Quant à inOui, sujet du jour, il s’est traduit par une augmentation de l’indice de satisfaction des clients de 10 points. Après l’année de test sur l’Aquitaine, l’heure est donc venue de la généralisation. Le pari n’est pas si simple à remporter. En 2017, la marque a été lancée à l’occasion d’une nouvelle LGV faisant passer le temps de trajet entre Paris et Bordeaux de 3 à 2 heures, et a labellisé un nouveau train. Sur les 279 rames promises au label inOui à l’horizon 2020 se trouvent naturellement les 55 rames Océane, déjà commandées pour 1,5 milliard d’euros. La rénovation du parc existant est beaucoup moins coûteuse : 190 millions d’euros lui sont consacrés. Plus de 50 rames en ont aujourd’hui bénéficié. Certes, les investissements inOui ne s’arrêteront pas là. Il faut ajouter 50 millions d’euros pour les portes d’embarquement installées dans les 10 plus grandes gares de France et 300 millions d’euros pour le déploiement du Wi-Fi. Mais le pari est un peu nouveau : faire reposer une stratégie de conquête sur des améliorations de service.

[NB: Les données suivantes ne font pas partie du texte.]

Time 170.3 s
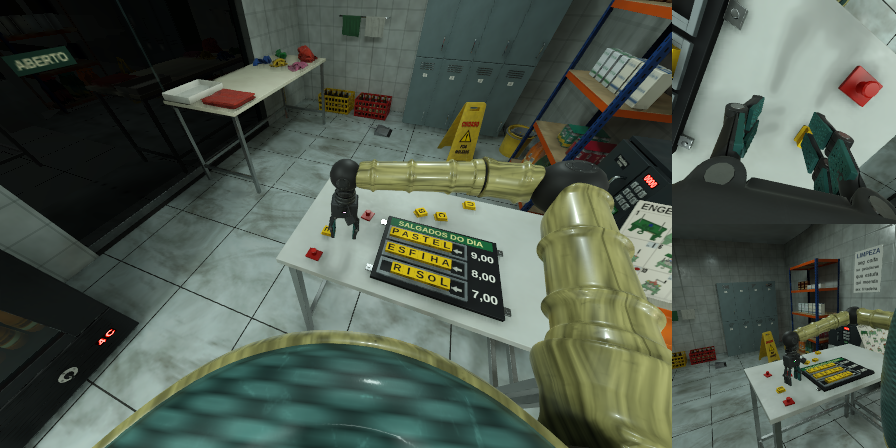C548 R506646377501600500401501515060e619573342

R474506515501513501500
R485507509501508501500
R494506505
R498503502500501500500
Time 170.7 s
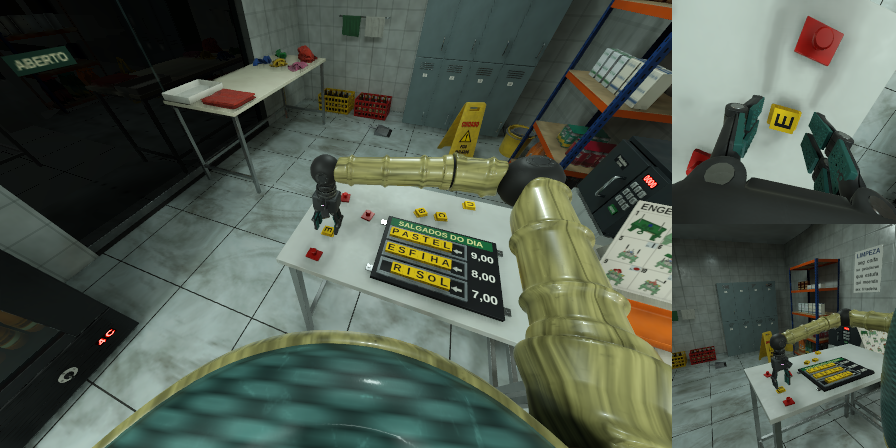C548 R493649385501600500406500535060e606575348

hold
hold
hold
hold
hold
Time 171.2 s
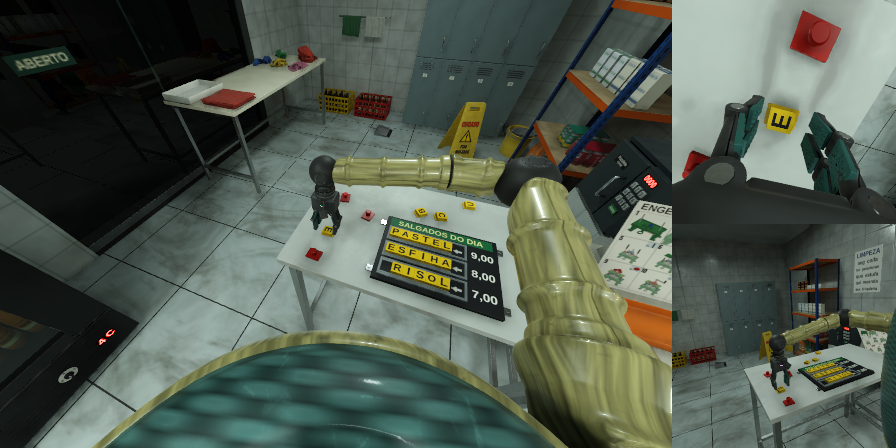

Schématiquement, jusqu’à présent, les sauts dans le développement du TGV ont correspondu à une nouvelle ligne que desservait un nouveau matériel. Ce fut encore, le cas, en juillet 2017, où la mise en service de la ligne SEA a grosso modo coïncidé avec l’arrivée des rames Océane. Aujourd’hui, le réseau est à peu près complet, le parc pour le desservir existe, le grand renouveau que va représenter le TGV2020 est pour le moyen terme, pas pour le futur immédiat. Autant dire que le grand pari de la croissance va reposer sur le service à bord. 8 000 personnes ont été formées à leur nouveau métier, les contrôleurs sont invités à se voir en chef de bord. Tout le monde n’est pas convaincu. Pour Jean Lenoir, vice-président, de la Fnaut « le service à bord, c’est du baratin, on ne voit plus les contrôleurs ».

Les changements ne sont pas non plus du goût de tous les cheminots. La petite cérémonie de lancement urbi et orbi d’inOui a été troublée par quelques syndicalistes de SUD et de la CGT, venus faire part de leurs inquiétudes ou opposition au développement de la vente en ligne, à l’installation des portes d’embarquement sur les quais, aux suppressions de postes et à des suppressions de fréquences qui seraient annoncées en décembre.